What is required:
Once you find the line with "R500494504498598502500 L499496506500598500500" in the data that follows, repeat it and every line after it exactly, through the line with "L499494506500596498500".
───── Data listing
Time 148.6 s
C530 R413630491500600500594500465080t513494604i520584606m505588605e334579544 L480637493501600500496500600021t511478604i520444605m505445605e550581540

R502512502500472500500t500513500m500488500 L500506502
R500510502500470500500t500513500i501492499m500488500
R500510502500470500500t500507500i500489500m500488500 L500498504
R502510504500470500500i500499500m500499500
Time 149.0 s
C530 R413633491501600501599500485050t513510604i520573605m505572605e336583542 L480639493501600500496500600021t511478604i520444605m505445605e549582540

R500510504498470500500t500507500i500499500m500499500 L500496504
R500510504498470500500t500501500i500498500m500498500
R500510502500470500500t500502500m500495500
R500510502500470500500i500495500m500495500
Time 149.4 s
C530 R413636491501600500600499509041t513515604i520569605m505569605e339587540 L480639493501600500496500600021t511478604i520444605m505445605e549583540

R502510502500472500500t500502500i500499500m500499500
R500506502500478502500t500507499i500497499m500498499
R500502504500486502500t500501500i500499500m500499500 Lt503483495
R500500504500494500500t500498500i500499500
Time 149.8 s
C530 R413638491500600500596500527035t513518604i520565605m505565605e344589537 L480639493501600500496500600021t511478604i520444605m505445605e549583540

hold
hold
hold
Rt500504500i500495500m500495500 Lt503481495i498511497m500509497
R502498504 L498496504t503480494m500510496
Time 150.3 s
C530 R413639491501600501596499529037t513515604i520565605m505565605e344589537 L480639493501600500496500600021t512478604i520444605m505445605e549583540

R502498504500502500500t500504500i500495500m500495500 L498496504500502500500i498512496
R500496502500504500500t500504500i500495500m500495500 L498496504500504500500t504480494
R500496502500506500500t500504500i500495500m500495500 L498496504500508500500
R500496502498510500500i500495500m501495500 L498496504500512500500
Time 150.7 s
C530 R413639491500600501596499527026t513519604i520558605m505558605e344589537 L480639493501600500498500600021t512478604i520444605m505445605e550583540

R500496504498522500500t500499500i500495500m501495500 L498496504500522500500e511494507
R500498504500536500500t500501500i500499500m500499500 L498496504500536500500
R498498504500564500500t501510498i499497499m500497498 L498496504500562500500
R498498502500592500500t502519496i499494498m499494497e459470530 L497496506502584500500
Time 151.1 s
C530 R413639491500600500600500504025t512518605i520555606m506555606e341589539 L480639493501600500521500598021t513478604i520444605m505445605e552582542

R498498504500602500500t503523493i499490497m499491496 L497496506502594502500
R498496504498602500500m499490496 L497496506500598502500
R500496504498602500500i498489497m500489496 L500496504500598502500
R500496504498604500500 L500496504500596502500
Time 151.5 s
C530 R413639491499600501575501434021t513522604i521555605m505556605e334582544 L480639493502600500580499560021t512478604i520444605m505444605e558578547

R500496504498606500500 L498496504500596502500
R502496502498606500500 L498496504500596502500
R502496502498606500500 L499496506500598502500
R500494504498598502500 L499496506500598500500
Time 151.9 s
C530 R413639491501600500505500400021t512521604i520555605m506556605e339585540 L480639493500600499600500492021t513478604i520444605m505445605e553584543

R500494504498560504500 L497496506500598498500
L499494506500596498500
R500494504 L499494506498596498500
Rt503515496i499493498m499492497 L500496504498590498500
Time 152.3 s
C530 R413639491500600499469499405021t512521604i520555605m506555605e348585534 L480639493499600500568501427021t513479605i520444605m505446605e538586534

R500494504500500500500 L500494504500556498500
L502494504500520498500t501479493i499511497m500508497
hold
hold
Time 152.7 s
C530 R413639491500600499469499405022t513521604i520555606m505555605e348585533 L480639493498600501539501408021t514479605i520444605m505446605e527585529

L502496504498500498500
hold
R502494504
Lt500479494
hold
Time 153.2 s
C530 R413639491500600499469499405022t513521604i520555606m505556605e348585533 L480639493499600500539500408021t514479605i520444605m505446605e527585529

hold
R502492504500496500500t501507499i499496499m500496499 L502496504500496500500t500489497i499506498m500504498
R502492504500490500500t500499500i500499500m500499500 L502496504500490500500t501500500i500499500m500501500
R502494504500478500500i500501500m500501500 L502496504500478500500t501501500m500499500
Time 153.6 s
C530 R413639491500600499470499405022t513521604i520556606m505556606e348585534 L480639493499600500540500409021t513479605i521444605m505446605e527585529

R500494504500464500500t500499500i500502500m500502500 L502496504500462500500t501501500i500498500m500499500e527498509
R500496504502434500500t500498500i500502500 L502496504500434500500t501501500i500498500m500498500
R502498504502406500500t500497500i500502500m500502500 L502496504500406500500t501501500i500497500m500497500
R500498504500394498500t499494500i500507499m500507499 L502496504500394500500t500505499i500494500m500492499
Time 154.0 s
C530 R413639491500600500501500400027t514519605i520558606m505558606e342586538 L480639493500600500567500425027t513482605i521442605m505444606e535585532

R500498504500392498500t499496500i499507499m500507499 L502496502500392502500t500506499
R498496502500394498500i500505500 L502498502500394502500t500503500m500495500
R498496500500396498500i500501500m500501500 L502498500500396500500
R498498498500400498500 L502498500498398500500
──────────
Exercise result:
R500494504498598502500 L499496506500598500500
Time 151.9 s
C530 R413639491501600500505500400021t512521604i520555605m506556605e339585540 L480639493500600499600500492021t513478604i520444605m505445605e553584543

R500494504498560504500 L497496506500598498500
L499494506500596498500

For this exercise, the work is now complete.